To use an example: when you say goodbye to your friends before going off to college, it isn’t a definitive goodbye. You’ll still see them during the holidays, and you’ll text them, etc. Let’s agree that the reason we say goodbye is because the WAY we see them is about to change. Instead of hanging out every day, you’ll hang out a few times a year. Less and less as time goes by, and eventually, you’ll stop. Then you realize you don’t really miss them anymore. And you wonder what even happened when you weren’t looking.”

I think that’s a good starting point for my ‘goodbye’ posts. There are two main reasons I’m sad to leave people behind. The first is because I’m going to miss spending time with them, and talking to them, and doing fun things with them.

But the second reason is really why it’s so hard. That being, I’m scared to death that my friends are going to forget about me.

Not entirely, of course. But they’ll move on, make new friends, and I’ll just be a set of old memories. See, I’m not worried about it happening the other way around. I’m quite confident that I’ll still hold onto my friends when I leave, and that I won’t entirely move on from them. It’s just that, I’m afraid they’ll move on from me.

Believe it or not, I’m an optimist.
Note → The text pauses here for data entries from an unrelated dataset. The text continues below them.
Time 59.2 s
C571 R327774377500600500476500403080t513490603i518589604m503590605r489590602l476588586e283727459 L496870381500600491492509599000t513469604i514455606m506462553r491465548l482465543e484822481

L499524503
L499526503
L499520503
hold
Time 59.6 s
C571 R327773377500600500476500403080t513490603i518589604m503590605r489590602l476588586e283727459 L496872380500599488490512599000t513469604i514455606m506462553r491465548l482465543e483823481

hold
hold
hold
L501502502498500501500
And I think that college is no excuse to really say goodbye to your friends. Think about it: we’re in school from end of August to end of November (three months’ wait). Then we go back; home by mid-December (three weeks’ wait). Then we get to see each other until school starts again in February; home for spring break (six weeks’ wait). Then we go back; home by mid-May (eight weeks’ wait). And at that point, we have a whole new summer to see each other again.

So yes, I’m willing to hold on to my friends, accepting the fact that it’ll be a little different but that we’ll still get to see each other. And I just really hope, pray, that when we do, it’ll be like old times.
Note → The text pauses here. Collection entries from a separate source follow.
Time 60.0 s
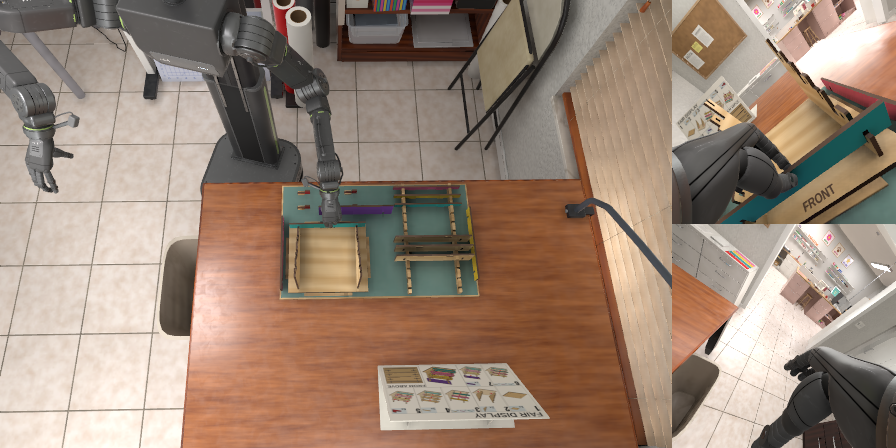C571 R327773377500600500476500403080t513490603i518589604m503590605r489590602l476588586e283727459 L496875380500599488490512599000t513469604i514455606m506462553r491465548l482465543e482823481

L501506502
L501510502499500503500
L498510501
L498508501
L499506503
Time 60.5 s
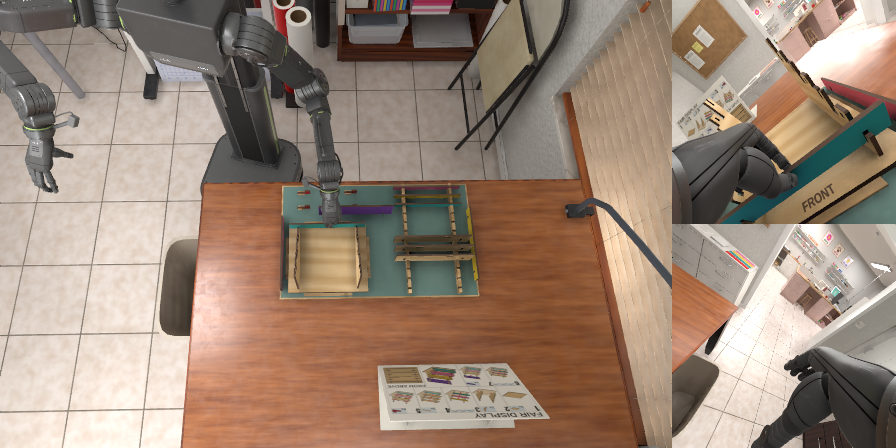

I really do hope my friends are willing to hold onto this. I understand that I’m going to meet a whole new set of people up at college, and I’m going to love them, too. But I promise myself—publicly, now, so I can’t back out—to never let go of my old friends. To always be available to text or talk to them, just like I am now. And to hang out whenever I’m home.

Just like everything used to be, except with a lot more stories to tell each other.